When the DNR began trucking in wild turkeys from Missouri in 1976 and releasing them across their presumed native range, biologists never expected them to thrive outside southwestern Wisconsin. I recall driving to northern Waushara County in 1986 to report on a major release, and dutifully reporting that the hills north of Poy Sippi were likely Wisconsin’s last frontier for turkeys.


Those conservative expectations still make sense, however. Just think what turkeys face each winter. Not every flock lives near active dairies where farmers dump manure daily for the turkeys’ “hot lunch” program. But no one really knows winter’s full menu for forest-dwelling turkeys. They obviously eat combinations of acorns, woodland mosses, evergreen ferns, tree buds, seeds from backyard feeders, and dead insect, invertebrates, or plant matter scavenged from seeps and south-facing slopes. And even though turkeys seldom scratch deep into snow, they feed behind deer and scratch thoroughly wherever deer paw away snow.


Still. Talk about a hard way to go. Yes, they can often reach higher than normal when standing atop crusted snow. But they just as often get confined to trees when deep, powdery snow covers the land like floodwaters, making ground-foraging impossible.


Don’t underestimate such hardships. Research shows that turkeys can’t live and forage for weeks in treetops. In a 2011 study during a month-plus flood in Louisiana, Michael Chamberlain documented only one in five GPS-collared turkeys survived.


Chamberlain noted that turkeys move to higher ground if they know it exists. But if that ground isn’t above the floodwaters, turkeys just keep searching familiar turf until starving to death. Here’s how those birds died: A bobcat killed one hen the day the flood began. Another hen died after 21 days, and a third simply disappeared. Chamberlain didn’t know if the missing hen’s collar malfunctioned or if the flood destroyed it. The lone surviving hen found dry ground 29 days into the flood as waters receded. The lone tom died in a water-inundated area 31 days into the flood.

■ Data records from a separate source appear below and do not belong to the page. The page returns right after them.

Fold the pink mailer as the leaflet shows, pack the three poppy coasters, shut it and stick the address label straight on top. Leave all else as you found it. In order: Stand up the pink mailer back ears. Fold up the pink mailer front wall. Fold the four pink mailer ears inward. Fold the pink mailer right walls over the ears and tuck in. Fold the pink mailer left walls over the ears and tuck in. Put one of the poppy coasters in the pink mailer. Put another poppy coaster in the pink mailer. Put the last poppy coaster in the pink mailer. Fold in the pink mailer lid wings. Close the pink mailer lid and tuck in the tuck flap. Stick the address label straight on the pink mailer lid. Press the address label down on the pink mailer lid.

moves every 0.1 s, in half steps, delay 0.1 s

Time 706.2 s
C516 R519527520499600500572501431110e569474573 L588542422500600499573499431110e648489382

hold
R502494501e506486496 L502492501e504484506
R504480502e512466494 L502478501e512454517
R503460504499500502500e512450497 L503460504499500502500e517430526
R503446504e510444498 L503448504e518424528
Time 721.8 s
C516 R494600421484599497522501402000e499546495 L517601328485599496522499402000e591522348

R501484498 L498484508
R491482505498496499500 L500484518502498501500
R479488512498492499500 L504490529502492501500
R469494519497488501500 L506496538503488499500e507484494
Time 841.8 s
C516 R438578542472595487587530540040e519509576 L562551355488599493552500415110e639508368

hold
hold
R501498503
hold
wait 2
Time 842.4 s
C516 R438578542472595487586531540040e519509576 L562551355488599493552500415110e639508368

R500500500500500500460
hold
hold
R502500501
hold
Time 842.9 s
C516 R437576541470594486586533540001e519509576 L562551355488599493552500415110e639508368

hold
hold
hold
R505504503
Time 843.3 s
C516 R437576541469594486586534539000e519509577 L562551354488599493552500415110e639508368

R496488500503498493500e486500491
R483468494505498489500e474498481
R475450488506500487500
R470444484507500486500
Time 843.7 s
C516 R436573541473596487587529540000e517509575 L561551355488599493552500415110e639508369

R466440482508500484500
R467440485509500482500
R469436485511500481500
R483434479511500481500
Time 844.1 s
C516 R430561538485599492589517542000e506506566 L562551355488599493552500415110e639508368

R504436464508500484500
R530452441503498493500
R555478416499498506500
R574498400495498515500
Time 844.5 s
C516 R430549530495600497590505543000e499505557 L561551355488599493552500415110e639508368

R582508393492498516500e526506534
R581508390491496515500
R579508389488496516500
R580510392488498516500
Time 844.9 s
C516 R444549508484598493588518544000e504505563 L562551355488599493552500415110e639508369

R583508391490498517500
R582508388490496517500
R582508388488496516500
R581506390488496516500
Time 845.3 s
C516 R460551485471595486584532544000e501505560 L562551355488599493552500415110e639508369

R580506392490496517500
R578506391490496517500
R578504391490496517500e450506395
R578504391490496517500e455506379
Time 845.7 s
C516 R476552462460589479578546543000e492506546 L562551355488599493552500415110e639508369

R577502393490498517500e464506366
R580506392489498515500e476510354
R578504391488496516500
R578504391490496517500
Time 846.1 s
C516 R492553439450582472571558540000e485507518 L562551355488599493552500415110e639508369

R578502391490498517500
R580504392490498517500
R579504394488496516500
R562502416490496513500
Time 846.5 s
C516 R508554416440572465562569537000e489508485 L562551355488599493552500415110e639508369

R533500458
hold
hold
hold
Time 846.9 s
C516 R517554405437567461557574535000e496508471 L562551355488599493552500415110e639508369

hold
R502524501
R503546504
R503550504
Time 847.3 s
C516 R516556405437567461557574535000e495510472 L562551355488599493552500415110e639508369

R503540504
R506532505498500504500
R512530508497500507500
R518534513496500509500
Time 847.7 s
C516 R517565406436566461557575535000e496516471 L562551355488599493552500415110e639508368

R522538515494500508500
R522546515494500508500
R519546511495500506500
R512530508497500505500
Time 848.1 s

No similar study has followed Northwoods turkeys in winter to see how they survive. You would assume, however, that they’d require more food, given winter’s severe cold, and struggle to survive a month if stranded by deep powder.


Meanwhile, there’s no shortage of hunters chasing the North’s turkeys. The DNR typically sells all of its forest tags during the annual December draw. Among those hunting forest turkeys is John Maier, who owns a cabin west of Clam Lake.


“The absolute best thing about turkey hunting up there is that you can go after turkeys pretty much anywhere you see them,” Maier said. “It’s all public land, and it’s a blast. I see birds everywhere in Door County, but they’re all on farms where they’re already being hunted.”


An added bonus, of course, is that those 82% of hunters who don’t kill a Northwoods turkey seldom blame it on wolves.


Or maybe I just don’t get around enough up there.

John Maier of Door County shot this gobbler in May 2020 after his wife, Brenda, called it in while they hunted the Chequamegon-Nicolet National Forest east of Hayward.